A time-series is a series of data-points observed over time. We define ‘signal’ as any deviation from the historical time-series pattern. To detect time-series signals, we use various in-house data sets. The biggest benefit of an in-house data set is that it is easily accessible, marginal costs are small, the data set is clean, and entries include high-quality information about our users’ activity.
The main drawback of using an in-house data set is that it does not include external signals about wider reading trends. We are not going to use search engine/social media trending insights. For instance, we won’t use information about what’s popular on Twitter, or Facebook.
Another drawback is that using external data sets for signal detection is widely discussed in finance literature, where companies use social media traffic to track trends, and Natural Language Processing (NLP) to determine sentiment concerning a given topic and to try to forecast stock market movements. With in-house data we don’t have this body of work to help us.
Overall, however, we believe that predicting trends using in-house data will still help us to retain existing users, as Editorial will have the information to invest in stories more relevant to user preferences.
2. Model overview
The main model run as shown in figure 1 can be summarised in 5 steps
- Gather features.
- Get assignment of articles to topic groups defined by unsupervised machine learning and NLP.

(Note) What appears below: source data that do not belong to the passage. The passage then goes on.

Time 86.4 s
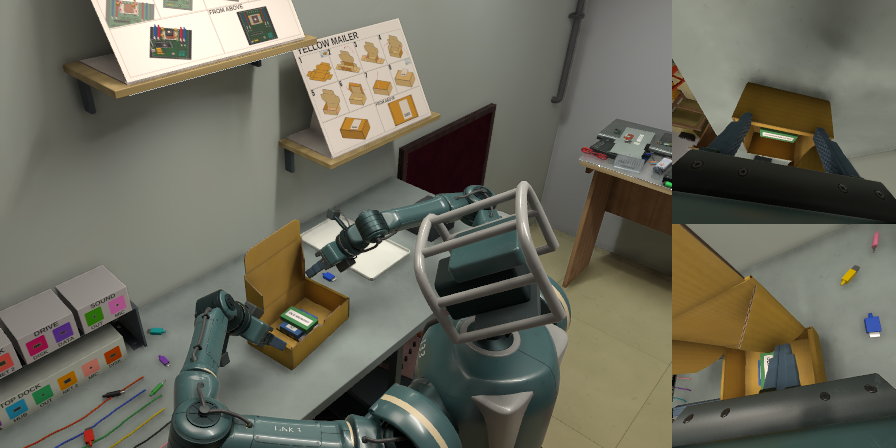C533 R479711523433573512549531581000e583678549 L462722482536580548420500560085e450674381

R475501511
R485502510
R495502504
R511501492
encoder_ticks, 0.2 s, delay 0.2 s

- Collect features into 2 data sets, one on the day level, another on the day/topic cluster level.
- Derive Bollinger Bands, detect M/L shape signals, flag these signals.

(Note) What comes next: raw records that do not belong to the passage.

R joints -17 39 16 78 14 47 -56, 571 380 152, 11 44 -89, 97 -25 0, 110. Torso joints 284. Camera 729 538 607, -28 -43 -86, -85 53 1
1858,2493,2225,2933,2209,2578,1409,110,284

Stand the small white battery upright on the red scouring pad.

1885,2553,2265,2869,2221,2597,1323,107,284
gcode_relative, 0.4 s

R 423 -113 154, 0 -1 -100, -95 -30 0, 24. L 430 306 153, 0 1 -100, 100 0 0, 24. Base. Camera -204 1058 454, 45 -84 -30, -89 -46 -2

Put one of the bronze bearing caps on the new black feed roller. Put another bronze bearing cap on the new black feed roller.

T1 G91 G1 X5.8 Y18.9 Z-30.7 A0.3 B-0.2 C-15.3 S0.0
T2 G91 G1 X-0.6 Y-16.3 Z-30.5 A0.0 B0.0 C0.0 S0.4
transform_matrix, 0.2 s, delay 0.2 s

- Surface data to stakeholders using Slack. Write signals data to Big Query.
The model scans through thousands of data points every day. We gather referrer pageviews from various social media platforms, search engines, new subscriptions, people who interact with the comment sections, and many more. We also break down some of this traffic by topic groups that were derived using unsupervised machine learning and NLP.
The model then seeks for an M shape, or inverted L shape signals in the time-series. These shapes are derived based on exponential moving-average and confidence intervals, to identify consistent outliers — we call these outliers ‘signals’.
Once the signal is identified for a given data set, we flag it and surface it to stakeholders in the form of graphs and text. The model doesn’t make any direct suggestions. It simply automates the signal detection and flags these signals to stakeholders. Journalists then may check the graph, decide if the signal is relevant, and investigate the story manually.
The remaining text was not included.